I clung to my rock.  Deep down below it, my roots were contented in the soil.  It made me feel majestic on my little hill.  Ever so slightly taller than my fellows.  I felt special.  I grew my moss proudly, surrounded by great fellows with aged friendships that even stood the weather of time.  Years could pass and snow could fall but I continued to stand tall and I reached toward heaven.

I don't know when humanity began to look at us again.  But then suddenly there were tours through our midst.  Young people walking through and quietly talking amongst themselves, snapping photos, as they said, and rather enjoying themselves.  From my rock, I could watch them pass, gazing out at the river, some occasionally bothering to turn towards me for a second.
Then she came along.  She came in a group of people and lingered a little after they had moved on.  This girl noticed me.  I watched her eyes trace my branches as they bent toward the sky.  It had been cold and the drafty wind made her pull her coat tighter.  She had been showing her pictures to some of her friends in the group on her camera.  Backing up a few steps the young girl took a picture of the sun shining through my branches as I clung to my foundation.  She came and sat on my rock and looked out over the river from my point of view.  The picture I watched her take captured the bend in the river and the path below my very feet.  The moss was a vibrant green against the greying of my friends' branches.  The rocks were dark with damp and where our leaves had fallen the past autumn were patches of dark orange.  

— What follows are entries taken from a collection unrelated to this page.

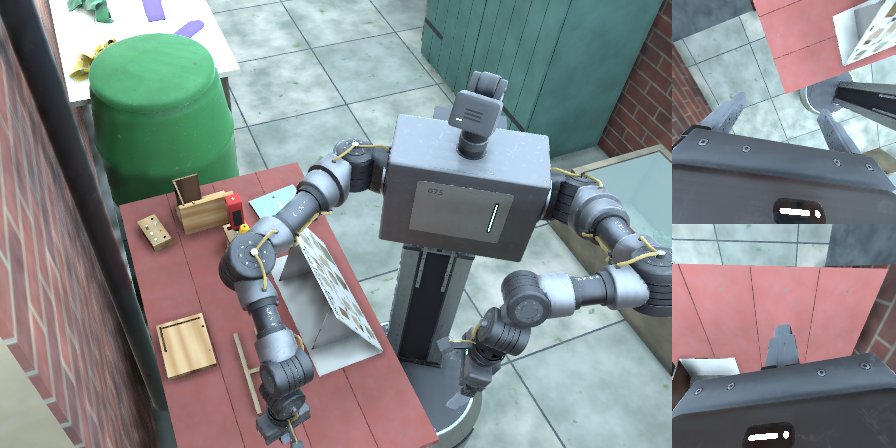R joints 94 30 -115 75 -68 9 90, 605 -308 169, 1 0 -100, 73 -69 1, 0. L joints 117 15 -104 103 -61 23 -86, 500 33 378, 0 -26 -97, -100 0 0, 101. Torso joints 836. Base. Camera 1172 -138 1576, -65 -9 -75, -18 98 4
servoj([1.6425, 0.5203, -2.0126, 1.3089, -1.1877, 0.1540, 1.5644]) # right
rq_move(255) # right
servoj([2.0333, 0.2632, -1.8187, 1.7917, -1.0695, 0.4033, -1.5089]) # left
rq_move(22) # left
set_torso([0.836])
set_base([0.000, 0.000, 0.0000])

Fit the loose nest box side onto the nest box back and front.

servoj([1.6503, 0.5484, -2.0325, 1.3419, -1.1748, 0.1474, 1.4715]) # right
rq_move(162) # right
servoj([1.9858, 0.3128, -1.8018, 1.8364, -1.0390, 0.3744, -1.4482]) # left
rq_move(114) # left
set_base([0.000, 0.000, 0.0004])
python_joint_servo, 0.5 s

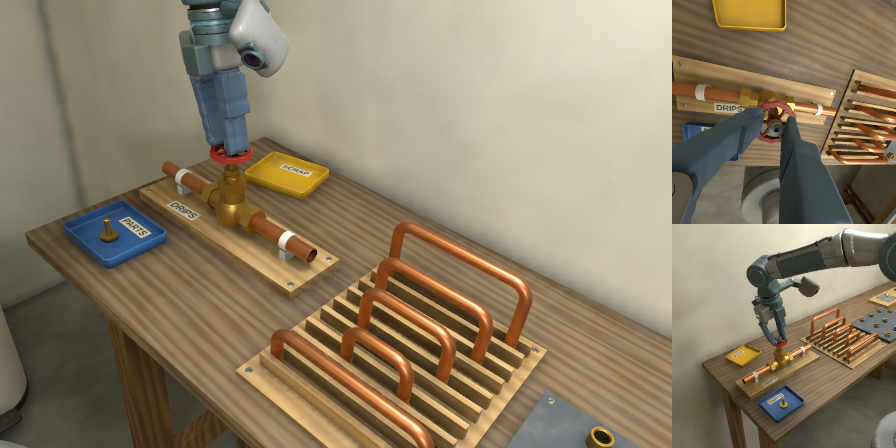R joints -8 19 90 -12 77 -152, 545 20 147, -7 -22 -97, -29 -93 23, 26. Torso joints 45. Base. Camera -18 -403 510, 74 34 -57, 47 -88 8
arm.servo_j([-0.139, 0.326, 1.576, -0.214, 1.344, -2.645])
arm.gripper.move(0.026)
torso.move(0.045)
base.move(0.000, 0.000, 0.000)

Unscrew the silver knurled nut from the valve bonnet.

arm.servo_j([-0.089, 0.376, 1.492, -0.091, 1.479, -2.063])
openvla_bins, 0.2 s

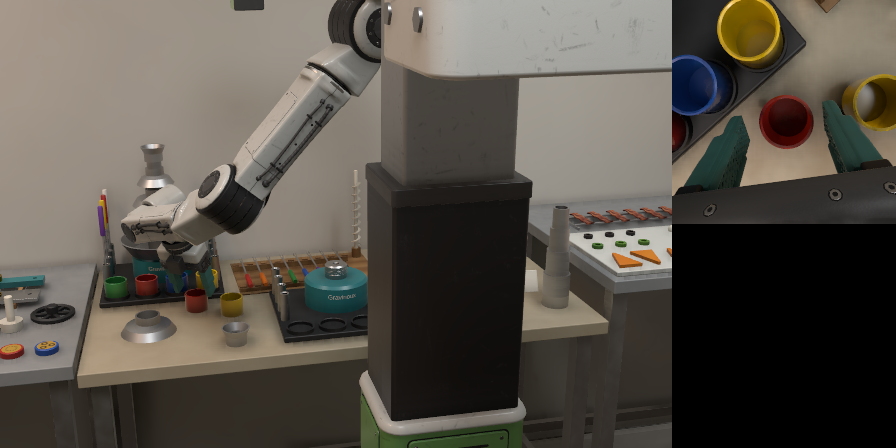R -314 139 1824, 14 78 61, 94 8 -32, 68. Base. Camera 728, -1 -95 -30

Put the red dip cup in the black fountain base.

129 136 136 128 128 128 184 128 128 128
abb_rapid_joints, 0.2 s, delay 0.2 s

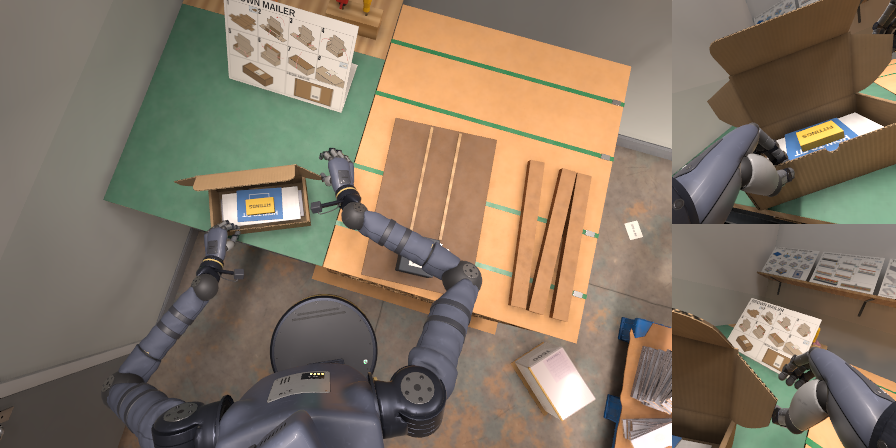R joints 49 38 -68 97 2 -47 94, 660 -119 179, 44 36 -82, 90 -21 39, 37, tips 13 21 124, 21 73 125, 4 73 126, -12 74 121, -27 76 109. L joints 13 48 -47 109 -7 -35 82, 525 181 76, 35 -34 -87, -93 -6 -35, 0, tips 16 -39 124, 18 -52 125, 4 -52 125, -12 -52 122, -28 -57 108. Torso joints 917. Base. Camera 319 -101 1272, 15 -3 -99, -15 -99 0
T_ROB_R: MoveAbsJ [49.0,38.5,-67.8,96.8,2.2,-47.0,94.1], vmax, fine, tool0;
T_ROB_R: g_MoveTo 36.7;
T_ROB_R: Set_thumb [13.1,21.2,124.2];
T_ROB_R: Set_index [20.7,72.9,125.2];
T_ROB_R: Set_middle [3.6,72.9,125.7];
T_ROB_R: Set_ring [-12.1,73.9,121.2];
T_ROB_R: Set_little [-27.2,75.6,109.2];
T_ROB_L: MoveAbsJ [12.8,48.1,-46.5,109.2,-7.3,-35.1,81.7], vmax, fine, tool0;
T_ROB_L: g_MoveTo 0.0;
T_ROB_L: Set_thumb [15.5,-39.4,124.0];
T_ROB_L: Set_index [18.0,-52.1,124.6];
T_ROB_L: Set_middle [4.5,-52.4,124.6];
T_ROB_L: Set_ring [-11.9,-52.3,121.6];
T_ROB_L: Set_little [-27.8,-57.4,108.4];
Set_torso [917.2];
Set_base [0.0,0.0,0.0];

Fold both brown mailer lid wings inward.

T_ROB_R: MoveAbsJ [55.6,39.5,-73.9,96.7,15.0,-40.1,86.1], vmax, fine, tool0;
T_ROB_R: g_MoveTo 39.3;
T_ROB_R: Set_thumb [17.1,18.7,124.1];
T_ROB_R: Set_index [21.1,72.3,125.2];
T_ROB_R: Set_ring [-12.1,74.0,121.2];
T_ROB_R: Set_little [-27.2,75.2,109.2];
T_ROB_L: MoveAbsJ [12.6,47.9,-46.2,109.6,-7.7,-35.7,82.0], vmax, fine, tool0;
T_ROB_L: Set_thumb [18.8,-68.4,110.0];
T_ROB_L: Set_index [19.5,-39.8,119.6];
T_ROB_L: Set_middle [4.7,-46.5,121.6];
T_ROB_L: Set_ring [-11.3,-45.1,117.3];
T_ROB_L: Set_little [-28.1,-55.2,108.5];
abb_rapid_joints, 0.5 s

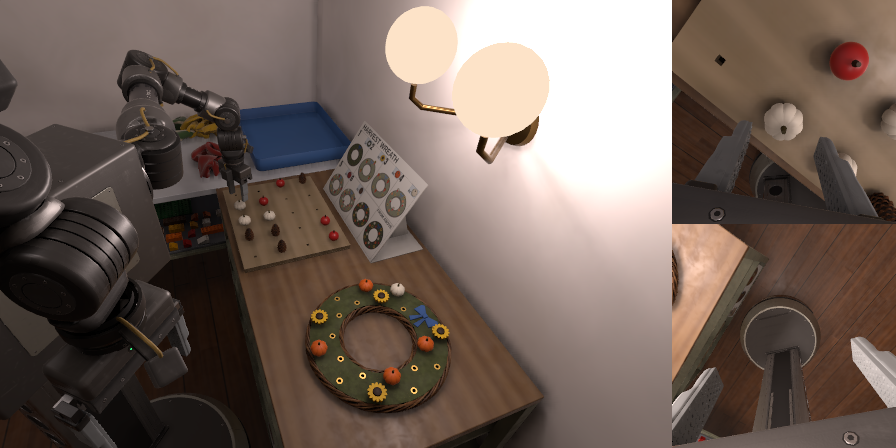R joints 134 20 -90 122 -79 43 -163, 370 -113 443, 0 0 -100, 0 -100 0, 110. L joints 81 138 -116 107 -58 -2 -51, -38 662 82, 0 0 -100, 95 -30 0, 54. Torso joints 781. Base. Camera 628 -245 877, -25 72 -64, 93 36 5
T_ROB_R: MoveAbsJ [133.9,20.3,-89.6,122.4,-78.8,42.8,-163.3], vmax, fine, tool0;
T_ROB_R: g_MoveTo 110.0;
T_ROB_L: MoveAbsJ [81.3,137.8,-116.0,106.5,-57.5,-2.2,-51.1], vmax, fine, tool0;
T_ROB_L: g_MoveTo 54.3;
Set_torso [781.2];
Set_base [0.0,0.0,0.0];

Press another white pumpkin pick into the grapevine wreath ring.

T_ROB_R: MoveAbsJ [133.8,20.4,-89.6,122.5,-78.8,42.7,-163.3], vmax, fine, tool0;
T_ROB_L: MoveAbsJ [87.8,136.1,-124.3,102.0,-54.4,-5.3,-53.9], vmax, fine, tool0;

I felt sad when she left to catch up with her friends, but she cast one last look back before she turned around the bend and out of sight.  I sighed into the wind with contentment.  But, for a while we trees had something more to talk about.  I especially recall that photograph.  It is engrained in me.  It reminded me of the beauty I've grown up in, refreshed the feeling of seeing something new.  And, it was as simple as a seeing a young girl's perspective of my point of view.